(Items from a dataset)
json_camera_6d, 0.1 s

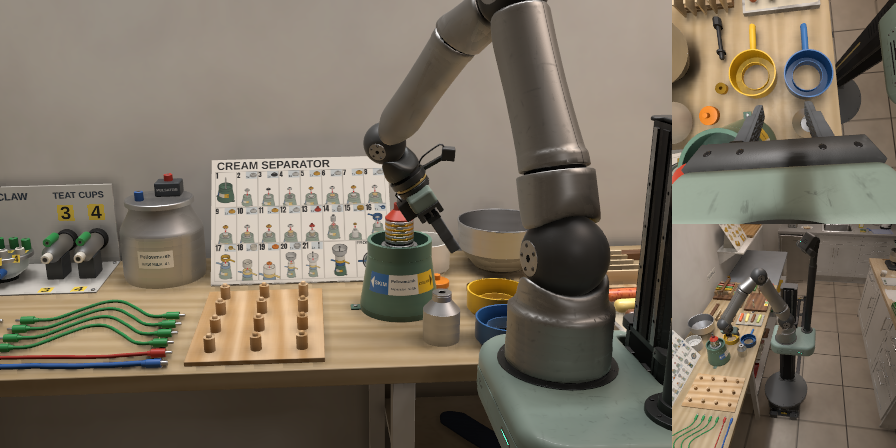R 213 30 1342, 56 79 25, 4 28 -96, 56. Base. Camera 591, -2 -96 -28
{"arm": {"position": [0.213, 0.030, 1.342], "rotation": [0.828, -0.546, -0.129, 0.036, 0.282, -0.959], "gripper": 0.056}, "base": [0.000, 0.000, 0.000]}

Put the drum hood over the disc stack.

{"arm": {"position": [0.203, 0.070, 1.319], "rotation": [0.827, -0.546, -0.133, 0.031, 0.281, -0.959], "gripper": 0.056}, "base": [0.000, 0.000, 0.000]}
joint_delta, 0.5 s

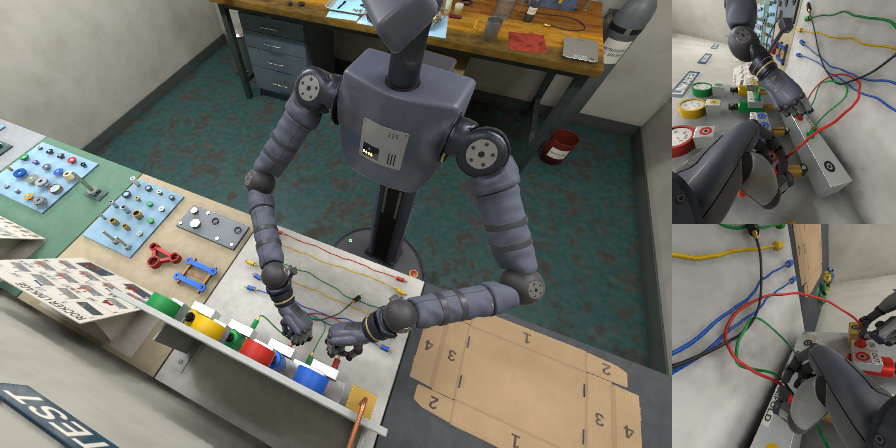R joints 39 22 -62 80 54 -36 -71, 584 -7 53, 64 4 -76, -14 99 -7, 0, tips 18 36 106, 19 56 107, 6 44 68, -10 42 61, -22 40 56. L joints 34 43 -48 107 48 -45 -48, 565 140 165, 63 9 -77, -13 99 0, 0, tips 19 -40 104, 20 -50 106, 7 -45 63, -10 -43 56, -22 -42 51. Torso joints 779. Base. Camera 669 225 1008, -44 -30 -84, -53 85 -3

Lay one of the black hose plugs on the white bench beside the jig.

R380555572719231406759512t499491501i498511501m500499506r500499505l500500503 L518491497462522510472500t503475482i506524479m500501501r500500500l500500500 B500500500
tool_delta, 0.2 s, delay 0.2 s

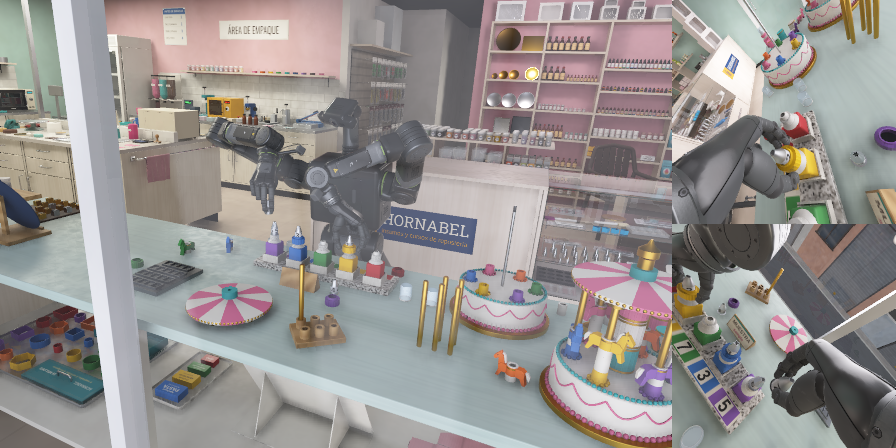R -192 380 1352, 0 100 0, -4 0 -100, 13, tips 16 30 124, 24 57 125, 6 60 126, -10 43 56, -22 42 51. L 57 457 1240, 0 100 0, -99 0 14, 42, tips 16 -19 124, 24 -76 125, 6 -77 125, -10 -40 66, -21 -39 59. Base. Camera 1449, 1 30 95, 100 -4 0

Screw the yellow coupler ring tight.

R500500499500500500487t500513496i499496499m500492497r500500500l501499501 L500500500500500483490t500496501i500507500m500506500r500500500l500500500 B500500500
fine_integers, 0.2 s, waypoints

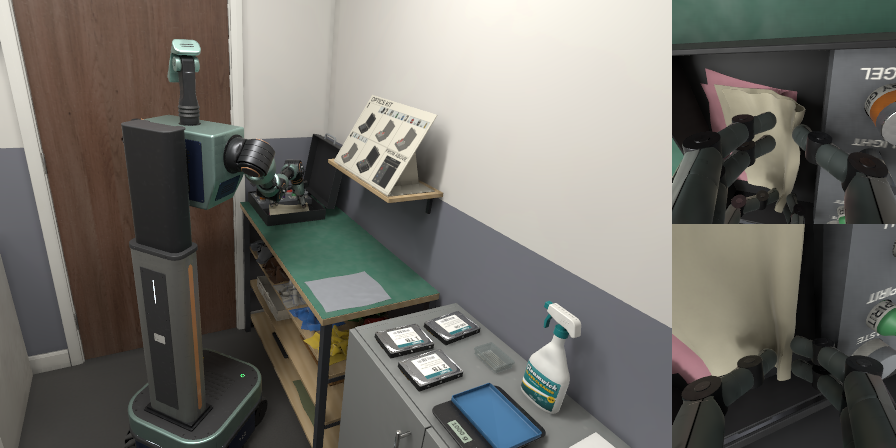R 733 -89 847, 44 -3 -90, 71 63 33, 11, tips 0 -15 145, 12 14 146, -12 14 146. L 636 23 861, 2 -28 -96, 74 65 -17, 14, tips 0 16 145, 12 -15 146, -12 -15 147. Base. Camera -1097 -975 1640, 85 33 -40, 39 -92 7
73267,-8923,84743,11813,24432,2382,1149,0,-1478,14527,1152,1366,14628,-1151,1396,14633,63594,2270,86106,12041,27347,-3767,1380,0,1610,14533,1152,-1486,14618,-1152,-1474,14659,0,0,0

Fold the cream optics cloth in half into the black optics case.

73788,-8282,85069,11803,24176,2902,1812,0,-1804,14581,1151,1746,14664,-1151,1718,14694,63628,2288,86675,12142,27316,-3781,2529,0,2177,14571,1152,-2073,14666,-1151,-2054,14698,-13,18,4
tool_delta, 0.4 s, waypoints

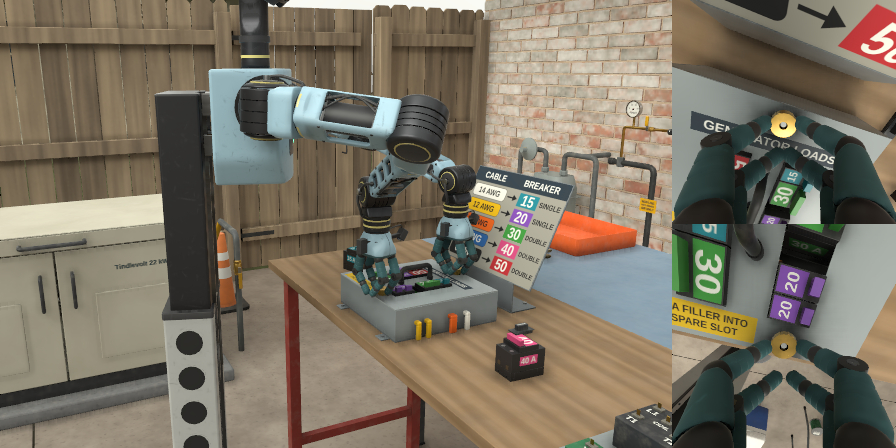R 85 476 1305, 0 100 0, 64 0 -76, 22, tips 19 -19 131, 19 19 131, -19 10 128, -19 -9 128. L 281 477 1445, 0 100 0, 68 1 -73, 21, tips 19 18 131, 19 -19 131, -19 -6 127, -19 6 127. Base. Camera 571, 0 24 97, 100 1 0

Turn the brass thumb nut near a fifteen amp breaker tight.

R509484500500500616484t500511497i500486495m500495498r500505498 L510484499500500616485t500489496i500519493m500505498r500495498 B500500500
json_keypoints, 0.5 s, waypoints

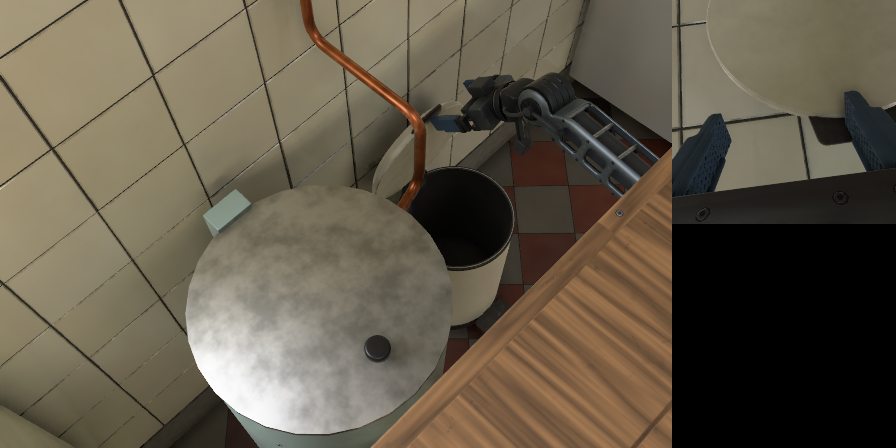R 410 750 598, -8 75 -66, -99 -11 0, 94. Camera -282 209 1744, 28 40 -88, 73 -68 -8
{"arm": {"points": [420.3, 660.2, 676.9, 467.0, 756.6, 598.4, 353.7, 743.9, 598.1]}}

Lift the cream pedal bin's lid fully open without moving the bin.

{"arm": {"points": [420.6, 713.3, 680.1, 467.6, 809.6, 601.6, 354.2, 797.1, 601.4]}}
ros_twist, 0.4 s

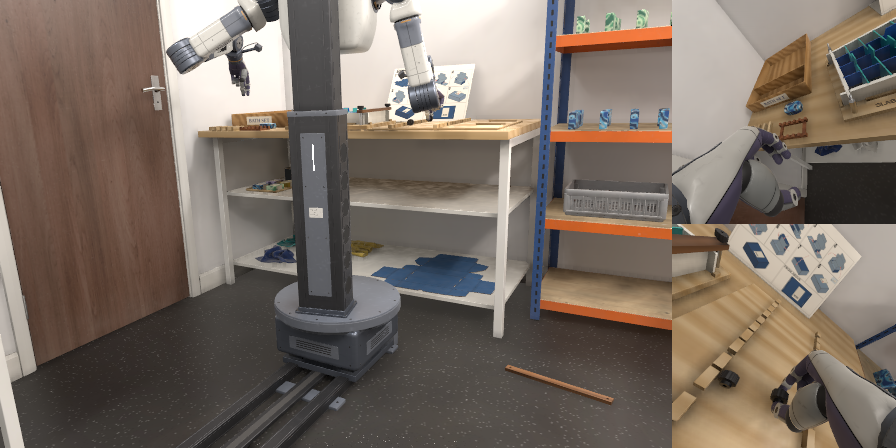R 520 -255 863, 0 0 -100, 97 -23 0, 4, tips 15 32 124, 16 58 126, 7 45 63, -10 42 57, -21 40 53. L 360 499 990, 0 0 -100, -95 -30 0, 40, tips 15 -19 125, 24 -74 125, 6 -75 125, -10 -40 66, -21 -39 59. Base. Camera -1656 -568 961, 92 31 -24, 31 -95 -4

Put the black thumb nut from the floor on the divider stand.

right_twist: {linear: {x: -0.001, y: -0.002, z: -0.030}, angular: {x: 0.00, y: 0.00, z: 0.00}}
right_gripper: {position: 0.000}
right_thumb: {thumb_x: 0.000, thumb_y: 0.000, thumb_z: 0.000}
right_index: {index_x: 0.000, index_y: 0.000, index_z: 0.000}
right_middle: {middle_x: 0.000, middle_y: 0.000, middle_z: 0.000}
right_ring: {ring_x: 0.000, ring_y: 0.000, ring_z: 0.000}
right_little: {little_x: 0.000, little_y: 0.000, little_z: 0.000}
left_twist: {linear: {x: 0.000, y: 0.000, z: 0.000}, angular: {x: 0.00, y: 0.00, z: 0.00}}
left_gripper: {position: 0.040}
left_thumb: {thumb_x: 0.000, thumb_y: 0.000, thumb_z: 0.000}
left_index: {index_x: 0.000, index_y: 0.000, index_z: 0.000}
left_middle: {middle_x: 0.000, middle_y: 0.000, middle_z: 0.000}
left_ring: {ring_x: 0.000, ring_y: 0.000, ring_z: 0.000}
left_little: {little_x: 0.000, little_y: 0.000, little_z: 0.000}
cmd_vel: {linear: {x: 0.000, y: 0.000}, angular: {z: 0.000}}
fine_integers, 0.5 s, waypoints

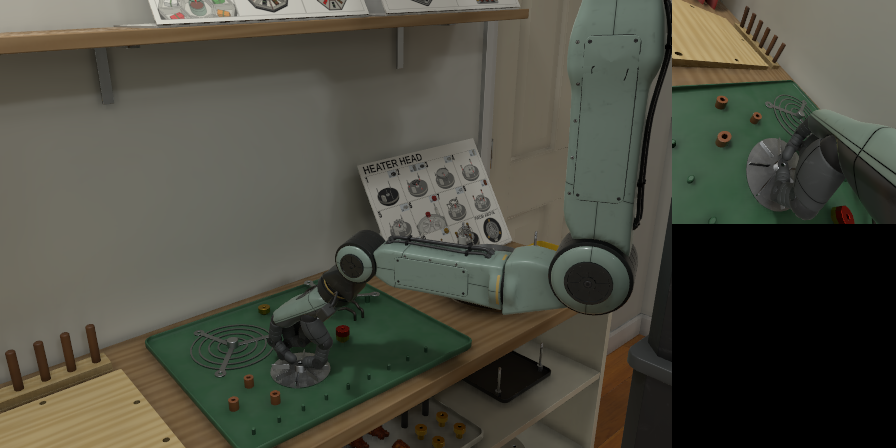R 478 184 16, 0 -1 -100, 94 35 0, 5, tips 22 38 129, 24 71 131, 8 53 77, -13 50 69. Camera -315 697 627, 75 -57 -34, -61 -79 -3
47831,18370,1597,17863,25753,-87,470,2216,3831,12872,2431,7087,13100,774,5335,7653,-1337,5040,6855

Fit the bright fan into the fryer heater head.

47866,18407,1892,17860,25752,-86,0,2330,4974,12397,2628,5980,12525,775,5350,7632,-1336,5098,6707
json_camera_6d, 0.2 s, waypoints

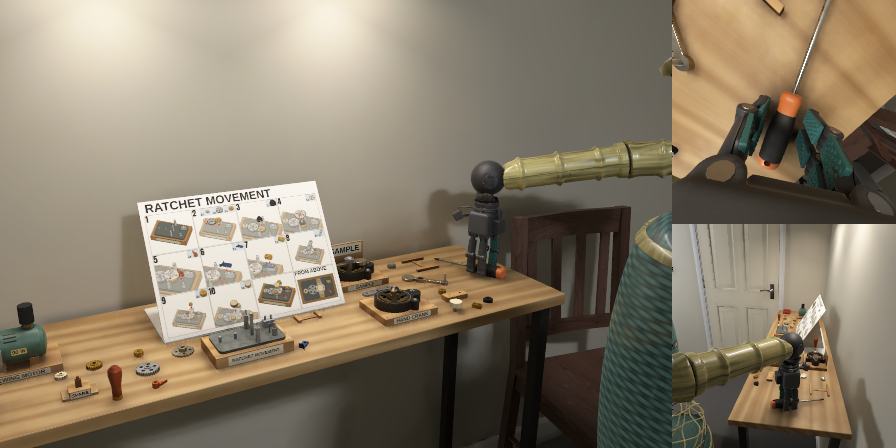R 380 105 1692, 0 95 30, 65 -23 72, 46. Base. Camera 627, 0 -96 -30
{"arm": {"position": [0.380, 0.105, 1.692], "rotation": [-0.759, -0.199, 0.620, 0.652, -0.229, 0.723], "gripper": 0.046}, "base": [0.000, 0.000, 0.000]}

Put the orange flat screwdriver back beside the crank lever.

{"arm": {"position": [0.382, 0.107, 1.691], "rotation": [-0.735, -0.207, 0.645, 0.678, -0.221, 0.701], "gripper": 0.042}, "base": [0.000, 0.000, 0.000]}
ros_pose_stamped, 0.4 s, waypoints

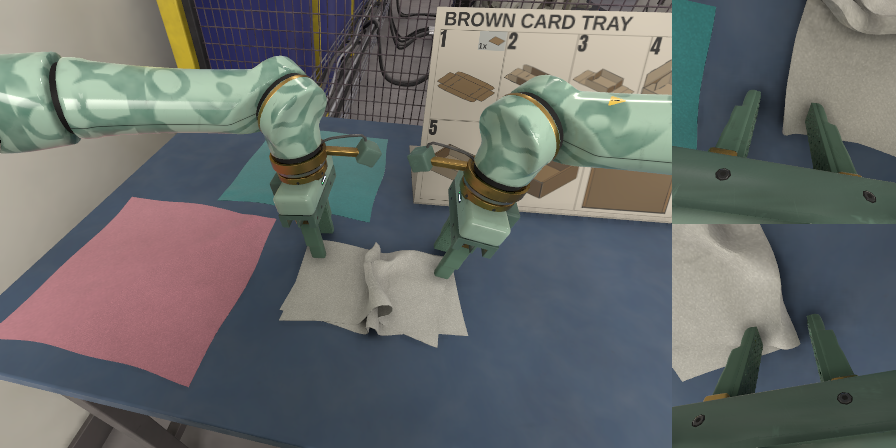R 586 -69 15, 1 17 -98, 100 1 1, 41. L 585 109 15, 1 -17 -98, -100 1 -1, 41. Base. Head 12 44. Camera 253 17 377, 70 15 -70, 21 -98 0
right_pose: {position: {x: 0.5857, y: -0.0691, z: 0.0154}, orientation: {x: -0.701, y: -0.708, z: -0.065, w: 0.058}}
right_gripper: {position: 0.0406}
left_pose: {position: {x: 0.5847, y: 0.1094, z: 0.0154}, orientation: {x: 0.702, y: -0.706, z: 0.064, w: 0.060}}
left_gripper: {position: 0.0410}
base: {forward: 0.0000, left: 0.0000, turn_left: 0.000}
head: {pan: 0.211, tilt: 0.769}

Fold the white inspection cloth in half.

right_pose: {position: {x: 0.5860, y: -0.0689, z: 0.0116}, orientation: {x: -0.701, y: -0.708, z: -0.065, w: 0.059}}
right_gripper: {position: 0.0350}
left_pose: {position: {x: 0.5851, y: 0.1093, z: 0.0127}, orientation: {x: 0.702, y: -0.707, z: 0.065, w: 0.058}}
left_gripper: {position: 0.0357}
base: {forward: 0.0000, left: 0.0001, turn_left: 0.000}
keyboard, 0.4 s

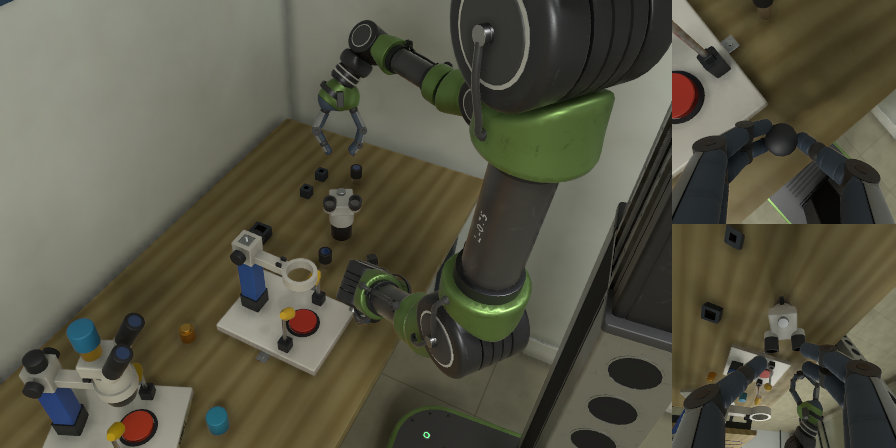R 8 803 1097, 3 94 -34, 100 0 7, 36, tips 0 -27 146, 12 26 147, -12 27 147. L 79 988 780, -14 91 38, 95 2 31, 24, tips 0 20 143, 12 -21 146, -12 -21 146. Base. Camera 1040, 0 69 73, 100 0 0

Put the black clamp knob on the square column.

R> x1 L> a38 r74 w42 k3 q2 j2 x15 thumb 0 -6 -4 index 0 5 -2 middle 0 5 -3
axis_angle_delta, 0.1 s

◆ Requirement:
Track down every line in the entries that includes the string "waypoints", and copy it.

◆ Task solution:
fine_integers, 0.2 s, waypoints
tool_delta, 0.4 s, waypoints
json_keypoints, 0.5 s, waypoints
fine_integers, 0.5 s, waypoints
json_camera_6d, 0.2 s, waypoints
ros_pose_stamped, 0.4 s, waypoints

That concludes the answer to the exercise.